Наверняка князь еще почивал, когда воевода с Самохой, быстро поев, направились к уже знакомой избе, где их поджидал Демид. Был он, как всегда, бодр, правда, озабоченное выражение, кажется, так со вчерашнего дня и не покидало его лица, видимо надолго согнав добродушную улыбку.
После приветствий прошли в избу. Воевода, которого в последние дни временами начинал бить озноб, с удовлетворением заметил, что в избе вновь было жарко натоплено, однако от тяжелого запаха, который накануне так им досаждал, не осталось и следа.
Миролюбиво балагуря, перекидываясь ничего не значащими фразами, они неспешно расселись по облюбованным вчера местам и словно сразу превратились в других людей. Егор Тимофеевич, неожиданно ощутив в себе эту перемену, мельком глянув на Демида, заметил, что и сотник приосанился и стал важнее. «Эвон что заботы с людьми способны сотворить. Восседаем будто бояре именитые на совете у великого князя», — усмехнувшись, подумал воевода и, отогнав посторонние мысли, спросил у сотоварищей как можно бодрее:
— Ну, что, начнем наше дело?
— Раньше начнем, может, управимся поскорее, — поддержал его Демид.
— Эх, Демидушка, твоими устами да мед пить! Как бы не заночевать тута, — ответил воевода.
— Это ты точно подметил, Егор Тимофеевич, денек сегодня у нас, вправду, длинным быть обещает, — сказал Самоха и обратился к стоящему в дверном проему стражнику: — Давай-ка, дружок, веди-ка из поруба любого, на кого твой взгляд упадет. Нынче выбирать не будем.
После ночи, проведенной в холодном порубе, бывшие ватажники хоть и страшились допросов, но с заметным удовольствием входили в теплое помещение. Там, как они знали от своих товарищей, пока никого не подвергли истязаниям, для которых в избе, кажется, и не было ничего приготовлено. Разговоров никто из оказавшихся в плену не опасался, тем более каждый считал, что особо тяжких проступков за ним не водится.
То ли от желания выгородить себя, то ли разомлев в тепле и желая отсрочить возвращение в холодный поруб, пленные говорили почти без умолку и даже, не ожидая вопросов, кажется, рассказывали все, что знали о других, лишь вынужденно добавляли кое-что и о себе. Картина из их рассказов складывалась удивительная: выходило, что каждый только лишь свое не отдавал людям, которых ограбили другие ватажники.

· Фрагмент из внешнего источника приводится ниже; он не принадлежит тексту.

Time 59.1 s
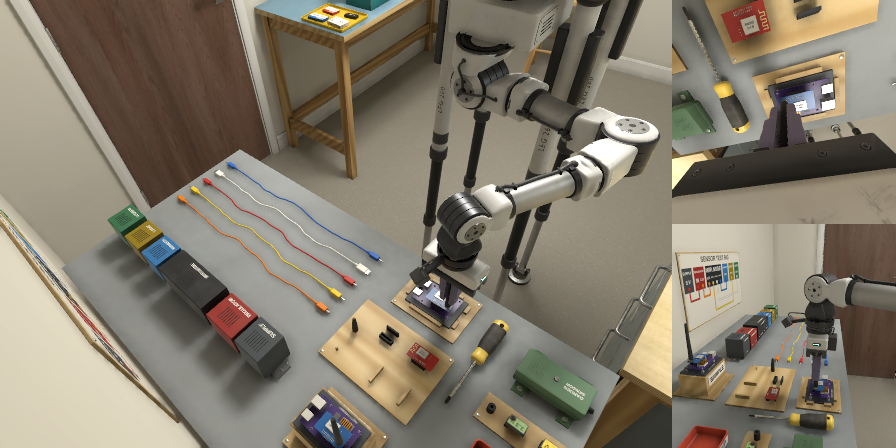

При упоминании о Кузьке Косом многие заметно мрачнели, некоторые начинали отвечать на вопросы с явной неохотой, но были и такие, кто едва ли не слезу пускали и благодарили князя и его дружинников за спасение от этого страшного душегуба, из-за которого они под страхом неминуемой расправы не могли покинуть ватагу. Что это на самом деле так, сомневаться не приходилось: несколько пленных, среди которых были мужики явно не из слабого десятка, со слезами на глазах рассказывали о подобных расправах с теми, кто чем-то не угодил главарю.